Heinrich: Weil ich bei eindeutigen Botschaften einfach schnell misstrauisch werde. Ich habe dann immer die Vermutung, dass die Geschichte missbraucht wurde, um mir eine Ansicht, Meinung, Überzeugung des Autors in den Kopf zu feuern. Ich lese aber, um selber zu denken. Ich will eine Geschichte lesen und dann soll mein Kopf Karussell fahren, sollen sich mir neue Perspektiven eröffnen, ich möchte irritiert und nicht belehrt werden.
Andere Autoren vor Ihnen haben Romane geschrieben, die man durchaus in die Kategorie »Kinderbuch« einordnen kann, die aber auch nicht nur als »Kinderbuch« gedacht waren. Erich Kästners Geschichten zum Beispiel. Sehen Sie sich in einer gewissen Tradition?
Heinrich: Nö, keine Ahnung. Ich kenne mich nicht gut genug aus, habe zu wenig gelesen, um mich in irgendeine Tradition zu stellen, wüsste auch nicht, wozu.
Was hat Sie überhaupt dazu gebracht, Bücher zu schreiben, die von der Welt, dem Erleben junger Menschen handeln?

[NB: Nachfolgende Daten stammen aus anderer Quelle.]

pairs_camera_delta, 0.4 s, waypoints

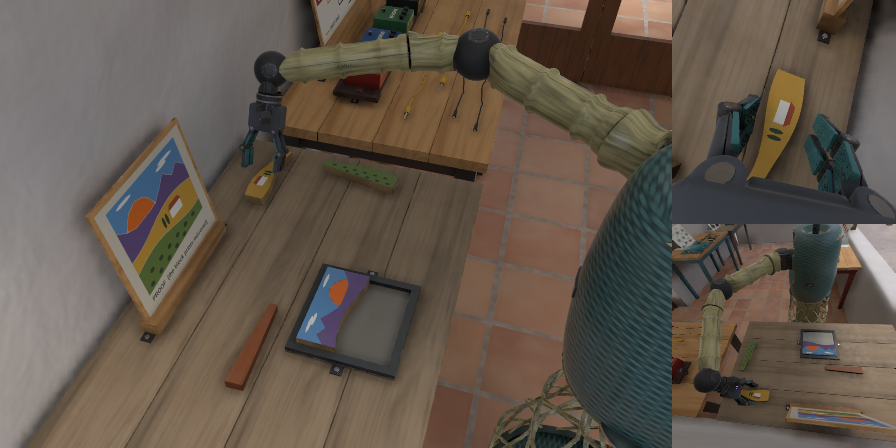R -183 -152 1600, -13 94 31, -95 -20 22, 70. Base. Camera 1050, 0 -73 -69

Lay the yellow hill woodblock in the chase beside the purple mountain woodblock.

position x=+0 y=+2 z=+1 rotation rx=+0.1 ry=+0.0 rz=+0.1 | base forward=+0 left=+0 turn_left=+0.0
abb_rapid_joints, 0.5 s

Heinrich: Also nochmal: Ich schreibe nicht nur über junge Menschen und/oder aus ihrer Perspektive. Ich stemme mich hier nicht nur pingelig gegen eine Schubladisierung, ich habe tatsächlich auch ganz einfach schon einen Haufen Geschichten geschrieben, der unter Erwachsenen spielt und Themen auf eine Art und Weise verhandelt, dass ich sie keinem Kind als Lektüre empfehlen würde.

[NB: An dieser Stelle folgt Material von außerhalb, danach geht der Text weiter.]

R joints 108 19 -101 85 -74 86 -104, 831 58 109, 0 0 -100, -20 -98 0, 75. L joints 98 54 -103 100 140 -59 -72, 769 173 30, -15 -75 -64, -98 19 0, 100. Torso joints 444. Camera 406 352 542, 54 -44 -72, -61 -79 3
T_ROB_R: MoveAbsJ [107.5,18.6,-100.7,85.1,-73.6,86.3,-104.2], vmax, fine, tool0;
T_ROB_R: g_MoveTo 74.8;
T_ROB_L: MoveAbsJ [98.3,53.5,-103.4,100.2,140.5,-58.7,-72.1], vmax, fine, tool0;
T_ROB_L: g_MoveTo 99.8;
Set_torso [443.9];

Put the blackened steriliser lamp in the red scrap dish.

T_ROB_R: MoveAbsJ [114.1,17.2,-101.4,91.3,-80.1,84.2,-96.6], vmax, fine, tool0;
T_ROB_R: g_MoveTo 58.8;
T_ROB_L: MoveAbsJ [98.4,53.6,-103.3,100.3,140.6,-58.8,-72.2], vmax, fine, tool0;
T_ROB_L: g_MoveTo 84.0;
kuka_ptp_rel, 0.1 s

Zum Schreiben allgemein haben mich Langeweile, erwachendes kulturelles Interesse, sonstige künstlerische Unbegabtheit, zwei Filme und ein Buch gebracht. Ich war siebzehn, hatte tausend Fragen an mich und das Leben im Kopf und musste den Wust irgendwie sortieren. Dann habe ich angefangen zu schreiben. »Frerk, du Zwerg!«, das erste Kinderbuch nach drei Büchern für Erwachsene, habe ich zufällig und aus Versehen im Urlaub geschrieben. Ich hatte Spaß an der Geschichte und den sich selbst entwickelnden Wortspielen.
Ihre Texte werden für die Bühne adaptiert und Sie schreiben selber Theaterstücke. In welchem Genre fühlen Sie sich wohler?
Heinrich: Ich bin wirklich sehr, sehr glücklich, dass ich auch Drehbücher und Theaterstücke schreiben kann. Jeder Job hat da seine ganz eigenen Anforderungen, Grenzen, Möglichkeiten und Spielregeln. Ich freue mich, dass ich mal im Team, mal alleine, meistens zu zweit an den verschiedensten Projekten arbeiten kann. Was mir mehr liegt oder Spaß macht, kann ich so grundsätzlich nicht sagen. Jedes Mal ist da der Reiz, die Geschichte auf die dem Medium eigene, bestmögliche Weise erzählen zu wollen, den Stoff, das Thema erzählbar zu machen, seine Wirkung bestmöglich zur Entfaltung zu bringen. Ich genieße da einfach die Abwechslung. Grundsätzlich kann ich nur sagen, dass mir die Zusammenarbeit mit Verlagen deutlich leichter fällt als mit Fernsehsendern. Filme zu schreiben dauert im Vergleich zum Bücherschreiben eeeewig. Und oft reden viel zu viele Leute mit.